Souvent maladroit, cherchant en permanence à trouver son ton, peinant à faire cohabiter toutes ses intrigues (le plan du braquage de Wesley Pendergrass jure avec le reste de l’intrigue) et claudiquant sur le plan formel, Homeboy est à la fois un film typique de la fin des 80’s, porté par la musique de Michael Kamen et Eric Clapton, et en même temps, un projet personnel et auto-destructeur qui finit par emporter l’adhésion in-extremis, sur un ultime plan d’une sensibilité extrême, que l’on peut voir comme une vision onirique. Une conclusion sincère et déchirante. Parfaite.
Image
L’édition propose un master globalement propre, sans défauts majeurs. Même si les contrastes manquent parfois un peu de relief, cette copie haute définition s’avère cependant d’excellente qualité, apparemment bien meilleure que les précédentes éditions déjà sorties auparavant, et permet de goûter à un grain fort agréable, pour une image plutôt juste sur la précision et les détails.
Son
La version originale offre globalement plus de détails et de naturel que la piste française.
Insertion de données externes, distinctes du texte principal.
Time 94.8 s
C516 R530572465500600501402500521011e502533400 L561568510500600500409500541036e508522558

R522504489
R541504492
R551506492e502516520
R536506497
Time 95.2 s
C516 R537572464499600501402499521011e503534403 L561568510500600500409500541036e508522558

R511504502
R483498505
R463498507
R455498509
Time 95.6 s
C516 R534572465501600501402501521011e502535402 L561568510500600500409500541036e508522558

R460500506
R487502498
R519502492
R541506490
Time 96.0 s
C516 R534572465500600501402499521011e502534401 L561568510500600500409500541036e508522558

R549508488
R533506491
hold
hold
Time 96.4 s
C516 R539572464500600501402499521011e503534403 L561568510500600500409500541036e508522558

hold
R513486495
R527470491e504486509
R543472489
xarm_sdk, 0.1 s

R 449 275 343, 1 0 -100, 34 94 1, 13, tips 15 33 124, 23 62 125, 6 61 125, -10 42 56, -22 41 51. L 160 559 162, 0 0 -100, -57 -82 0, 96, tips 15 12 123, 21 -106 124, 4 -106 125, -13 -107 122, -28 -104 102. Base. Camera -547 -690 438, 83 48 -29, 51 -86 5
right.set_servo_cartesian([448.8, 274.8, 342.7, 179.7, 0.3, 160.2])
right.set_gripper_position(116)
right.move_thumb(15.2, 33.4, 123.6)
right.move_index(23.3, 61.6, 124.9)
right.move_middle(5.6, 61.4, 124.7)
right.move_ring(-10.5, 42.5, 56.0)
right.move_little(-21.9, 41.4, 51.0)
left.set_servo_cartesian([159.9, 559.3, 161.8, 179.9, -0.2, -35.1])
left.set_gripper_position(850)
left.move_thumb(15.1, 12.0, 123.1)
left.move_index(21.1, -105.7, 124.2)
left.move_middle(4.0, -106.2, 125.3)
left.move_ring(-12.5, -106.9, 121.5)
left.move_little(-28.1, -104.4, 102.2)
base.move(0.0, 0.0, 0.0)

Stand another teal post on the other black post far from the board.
Les dialogues sont clairs et limpides, la part importante laissée à la musique du duo Michael Kamen/Eric Clapton ambiance la majeure partie du film avec efficacité. Petit bémol sur les scènes de boxe, qui souffrent de bruitages des coups portés totalement irréalistes, sortant tout droit des films de Terence Hill et Bud Spencer (on exagère mais bon…) et qui handicapent la crédibilité des combats.
Interactivité
L’éditeur BQHL propose un seul bonus : un entretien avec Stéphane Moïssakis, journaliste à Captur’Mag, qui décortique le projet du film, le replace dans son contexte et évoque les carrières de ses différents protagonistes. Un module particulièrement intéressant, qui permet de mieux comprendre les aspirations et motivations de Mickey Rourke sur le film.
Liste des bonus
Entretien avec le journaliste Stéphane Moïssakis (27′).